Mário de Andrade, ao contrário, era um escritor que, como diz Silviano Santiago,  estava “entregue à tarefa didática não só de contrapor ao pensamento eurocêntrico das nossas elites o abominado passado nacional, como também de reabilitar este pelo viés da multiplicidade das culturas populares que, no silêncio das elites, estiveram prestando-lhe contornos insuspeitos”. Mário de Andrade deu início, desse modo, ao “abrasileiramento do Brasil”, o qual só seria possível, segundo o escritor, quando o país fosse visto como ele é, quando se começasse a sentir saudades dele (do Brasil) e não do “cais do Sena em plena Quinta de Boa Vista”. Para Mário de Andrade, enquanto o brasileiro não se abrasileirasse ele continuaria sendo um “selvagem” ou um indivíduo sem identidade (como o protagonista de sua “História com data” (1921), um rico herdeiro da capital paulista que recebe, depois de um acidente, o cérebro de um operário italiano; ou o próprio Macunaíma,  seu herói sem caráter): nem nacional, nem estrangeiro, nem elite, nem operário, nem local, nem cosmopolita.   
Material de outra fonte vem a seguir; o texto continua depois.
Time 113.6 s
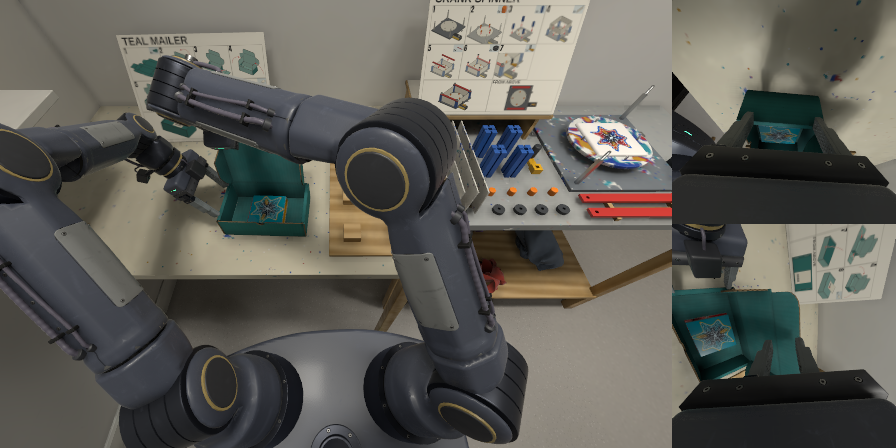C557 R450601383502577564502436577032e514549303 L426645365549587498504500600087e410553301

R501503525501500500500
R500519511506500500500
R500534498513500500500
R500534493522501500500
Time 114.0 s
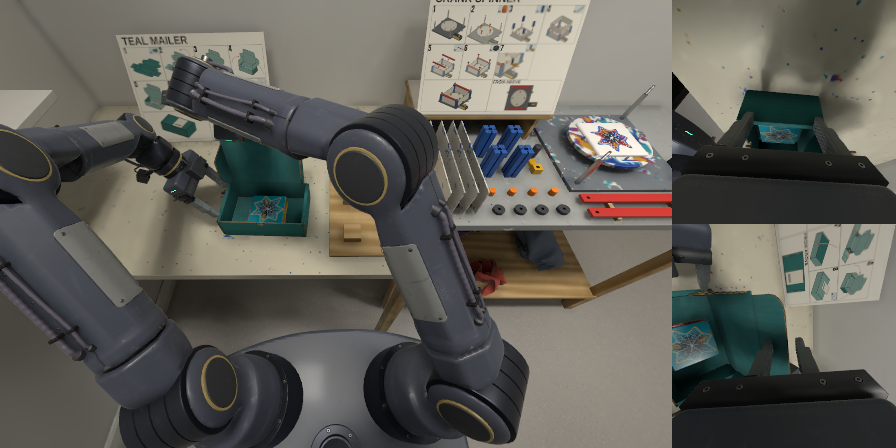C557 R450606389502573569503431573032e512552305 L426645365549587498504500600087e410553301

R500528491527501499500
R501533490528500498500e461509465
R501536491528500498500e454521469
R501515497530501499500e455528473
O modernismo de Mário de Andrade passa da “fase do mimetismo, pra fase de criação”, como ele mesmo escreveu. Em Macunaíma, o escritor traz à tona não mais o índio do romantismo, que era o paradigma das virtudes do país, mas um herói sem identidade.

Quanto ao negrinho de Será o Benedito!, sabe-se que Mário de Andrade gostava, como ele dizia, de “parar [na rua] e puxar conversa com gente chamada baixa e ignorante! Como é gostoso! Fique sabendo duma coisa, se não sabe ainda: é com essa gente que se aprende a sentir e não com a inteligência e a erudição”. O escritor não põe em dúvida essa cultura, razão pela qual, na história do negrinho, o protagonista – que é o próprio Mário de Andrade - se ressente de não ter podido falar mais com ele.
 
IHU On-Line – Como a cultura e a sabedoria popular é apresentada pelos autores?

Dirce Waltrick do Amarante - Mário de Andrade traz à luz, pela primeira vez em língua portuguesa, um dos maiores mitos brasileiros, Macunaíma. Lobato, por sua vez, leva o Saci, a Cuca, o Curupira etc. dos confins do campo para a cidade.